The Beauty Philosophy of Gen Z

Skincare and makeup are more than just routines — they are a form of art. But have you ever considered that this art form unconsciously becomes a part of our lives? Is beauty also a philosophy to be explored? There is no fixed standard for beauty; different countries and eras have their own interpretations. From the slim waists of China’s Han Dynasty to the full and rounded figures of the Renaissance, the hourglass shape of the Victorian era, the androgynous bodies of the 2000s, and the current trend of embracing healthy curves — where does the new generation fit into this narrative?

The Universal Sense of Beauty in Human DNA

Modern philosopher Denis Dutton delved into Darwin’s theory of evolution, shedding light on a new perspective on human aesthetics from a philosophical standpoint. He believed that our perception of beauty is ingrained in our genes since ancient times. Our response to things we deem beautiful is often linked to survival and reproduction, rather than being purely subjective. For instance, landscape paintings from different eras and cultures worldwide invariably depict blue skies, mountains, and flowers. These elements represent environments that are conducive to human habitation and ideal for sustenance, forming a shared concept of “beauty” ingrained within us.

Despite these common aesthetic genes, different generations grow up in varied environments, which influence their sense of beauty. Generation Z, born between 1995 and 2010, represents approximately 32% of the global population. As digital natives, they have grown up in a world intertwined with the internet and digital products, shaping them into independent individuals who prioritize self-expression and life experiences. Generation Z girls are more willing to embrace their bodies and strengths, fearlessly crafting their own sense of fashion and beauty.

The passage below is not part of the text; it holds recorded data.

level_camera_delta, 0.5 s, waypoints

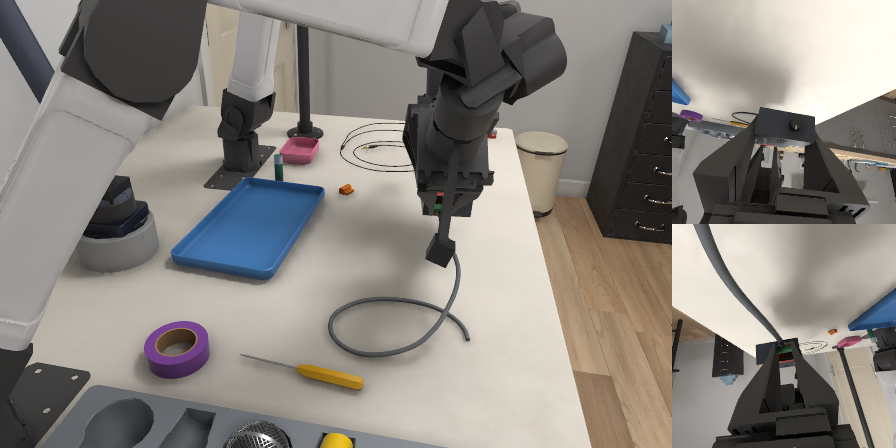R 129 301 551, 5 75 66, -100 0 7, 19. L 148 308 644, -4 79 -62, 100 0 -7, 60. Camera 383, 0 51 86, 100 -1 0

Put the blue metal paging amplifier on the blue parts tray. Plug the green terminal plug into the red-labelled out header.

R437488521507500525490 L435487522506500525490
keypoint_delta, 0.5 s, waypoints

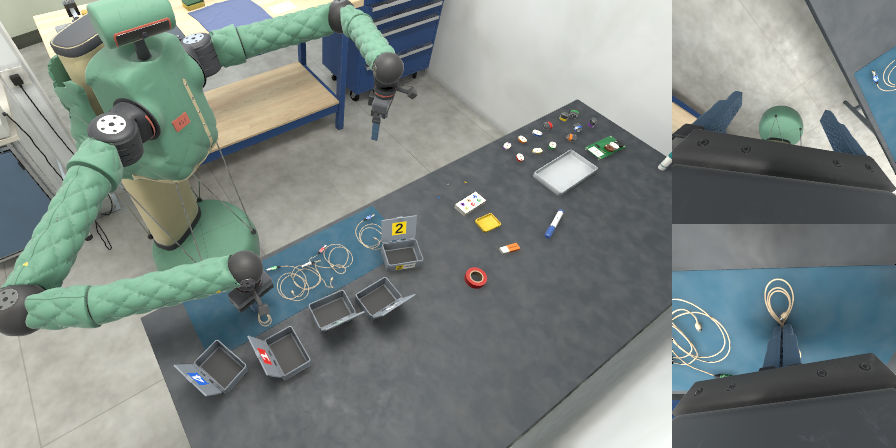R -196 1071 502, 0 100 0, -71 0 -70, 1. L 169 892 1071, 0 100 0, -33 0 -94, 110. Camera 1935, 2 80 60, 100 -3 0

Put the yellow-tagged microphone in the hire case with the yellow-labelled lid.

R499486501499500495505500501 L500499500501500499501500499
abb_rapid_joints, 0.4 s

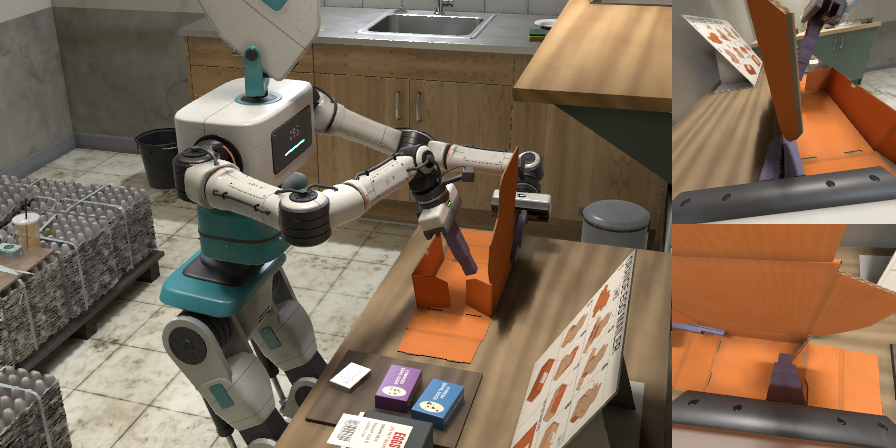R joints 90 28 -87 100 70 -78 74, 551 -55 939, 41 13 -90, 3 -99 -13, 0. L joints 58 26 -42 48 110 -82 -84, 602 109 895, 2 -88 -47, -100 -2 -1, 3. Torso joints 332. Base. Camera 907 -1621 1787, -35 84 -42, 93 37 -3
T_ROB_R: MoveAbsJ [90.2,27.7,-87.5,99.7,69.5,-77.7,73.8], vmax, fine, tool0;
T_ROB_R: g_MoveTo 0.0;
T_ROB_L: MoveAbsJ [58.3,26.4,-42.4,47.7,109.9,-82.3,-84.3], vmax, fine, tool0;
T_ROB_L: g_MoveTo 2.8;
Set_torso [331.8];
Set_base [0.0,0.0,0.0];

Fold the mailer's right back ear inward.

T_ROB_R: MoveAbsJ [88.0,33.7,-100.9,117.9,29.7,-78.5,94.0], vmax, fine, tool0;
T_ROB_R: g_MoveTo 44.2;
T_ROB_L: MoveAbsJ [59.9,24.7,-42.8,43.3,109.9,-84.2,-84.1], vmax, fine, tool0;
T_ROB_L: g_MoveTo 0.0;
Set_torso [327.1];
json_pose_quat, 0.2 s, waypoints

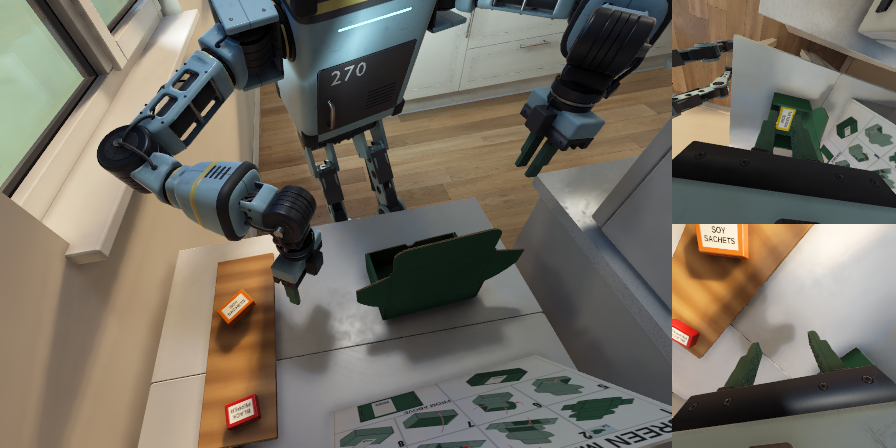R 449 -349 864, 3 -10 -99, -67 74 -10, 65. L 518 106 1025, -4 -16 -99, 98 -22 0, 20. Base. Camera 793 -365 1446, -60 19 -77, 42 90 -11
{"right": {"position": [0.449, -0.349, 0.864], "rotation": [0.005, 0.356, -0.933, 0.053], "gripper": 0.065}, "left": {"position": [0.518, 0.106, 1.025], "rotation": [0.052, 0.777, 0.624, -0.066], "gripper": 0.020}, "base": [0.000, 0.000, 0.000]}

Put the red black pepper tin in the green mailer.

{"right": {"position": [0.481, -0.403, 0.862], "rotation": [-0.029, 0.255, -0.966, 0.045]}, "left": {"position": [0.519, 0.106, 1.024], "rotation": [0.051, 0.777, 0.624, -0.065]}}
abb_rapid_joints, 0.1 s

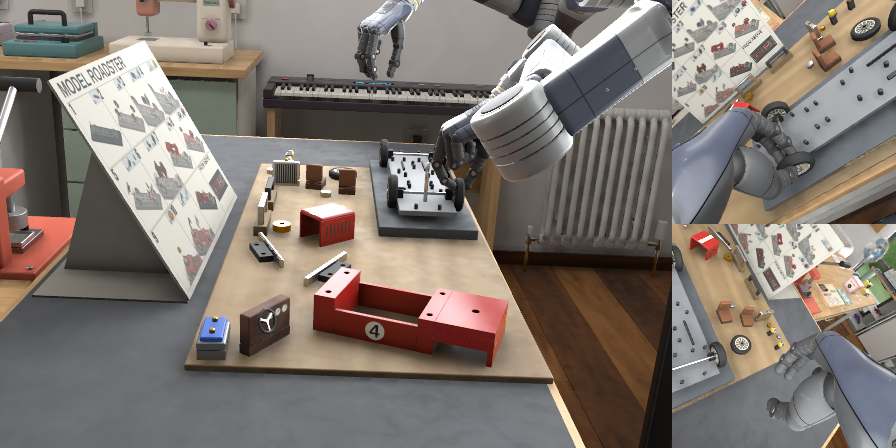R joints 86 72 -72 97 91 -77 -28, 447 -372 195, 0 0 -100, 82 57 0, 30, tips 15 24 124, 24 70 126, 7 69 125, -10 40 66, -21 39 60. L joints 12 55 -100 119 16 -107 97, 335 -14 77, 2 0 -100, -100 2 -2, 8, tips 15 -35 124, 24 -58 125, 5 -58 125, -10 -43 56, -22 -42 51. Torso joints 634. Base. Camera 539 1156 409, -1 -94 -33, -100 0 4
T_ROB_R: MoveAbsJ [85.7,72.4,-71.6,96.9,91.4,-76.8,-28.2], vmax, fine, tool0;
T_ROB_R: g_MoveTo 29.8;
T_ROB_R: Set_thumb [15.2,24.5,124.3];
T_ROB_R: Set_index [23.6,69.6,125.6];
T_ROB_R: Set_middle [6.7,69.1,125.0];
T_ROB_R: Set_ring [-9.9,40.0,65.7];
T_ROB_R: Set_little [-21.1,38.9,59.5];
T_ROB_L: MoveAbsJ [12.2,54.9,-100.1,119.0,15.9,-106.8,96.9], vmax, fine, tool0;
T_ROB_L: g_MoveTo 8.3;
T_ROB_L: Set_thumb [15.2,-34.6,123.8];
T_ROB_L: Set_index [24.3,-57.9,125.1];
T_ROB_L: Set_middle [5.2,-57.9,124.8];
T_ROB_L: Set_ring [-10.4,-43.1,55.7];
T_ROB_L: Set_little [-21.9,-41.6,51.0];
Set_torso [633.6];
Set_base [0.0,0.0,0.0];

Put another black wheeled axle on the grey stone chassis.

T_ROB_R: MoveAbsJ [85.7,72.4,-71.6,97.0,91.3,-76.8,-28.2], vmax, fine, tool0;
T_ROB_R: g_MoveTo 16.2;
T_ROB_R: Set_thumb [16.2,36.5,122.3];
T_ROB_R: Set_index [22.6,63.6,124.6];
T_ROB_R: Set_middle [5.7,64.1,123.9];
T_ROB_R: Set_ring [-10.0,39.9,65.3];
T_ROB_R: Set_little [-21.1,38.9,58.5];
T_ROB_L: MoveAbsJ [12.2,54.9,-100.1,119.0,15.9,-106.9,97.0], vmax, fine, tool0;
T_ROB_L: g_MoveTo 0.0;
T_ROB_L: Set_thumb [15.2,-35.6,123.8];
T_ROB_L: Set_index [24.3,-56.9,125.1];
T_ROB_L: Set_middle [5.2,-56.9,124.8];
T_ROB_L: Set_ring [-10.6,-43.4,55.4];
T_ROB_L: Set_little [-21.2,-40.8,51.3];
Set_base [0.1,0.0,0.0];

Valuing Appearance and Pursuing Personal Beauty Among Generation Z

A survey on skincare habits among Generation Z revealed their strong emphasis on appearance. They constitute the primary user group of beauty and makeup apps. Unlike their predecessors, who typically start their skincare routines in their mid-20s, Generation Z begins as early as 16 to 18 years old, showing a remarkable shift of nearly a decade. Regardless of standardized beauty ideals, these young women prioritize their personal beauty more than ever before.

The pursuit of beauty often begins with skincare needs. During adolescence, hormonal changes often lead to unstable skin conditions such as excess oil and redness. This period played a pivotal role in the skincare journey of Emma Watson, born in 1990. As young as 14 or 15 years old, she experienced skin troubles, which led her to discover the importance of skincare. Thus, skincare becomes the starting point for seeking effective beauty solutions.

Furthermore, a beauty and skincare consumption report focusing on Generation Z found that nearly 40% of the surveyed individuals apply makeup on a daily basis. Lip makeup takes center stage, followed closely by eye makeup. When it comes to fashion consumption, their top three priorities are beauty and skincare products, trendy accessories, and perfumes. In terms of skincare product preferences, basic needs such as whitening and moisturizing are essential. Moreover, Generation Z girls over the age of 20 have already started addressing concerns about aging, demonstrating a growing demand for anti-aging skincare products.

The pursuit of personal beauty among Generation Z girls is a noticeable trend. They are unafraid to showcase their uniqueness and embrace their imperfections. In this regard, the beauty philosophy of French women may resonate strongly with the aspirations of Generation Z. French women celebrate their individuality and emphasize their distinctive features instead of conforming to a standardized notion of beauty. Generation Z girls are fiercely committed to expressing their authentic selves!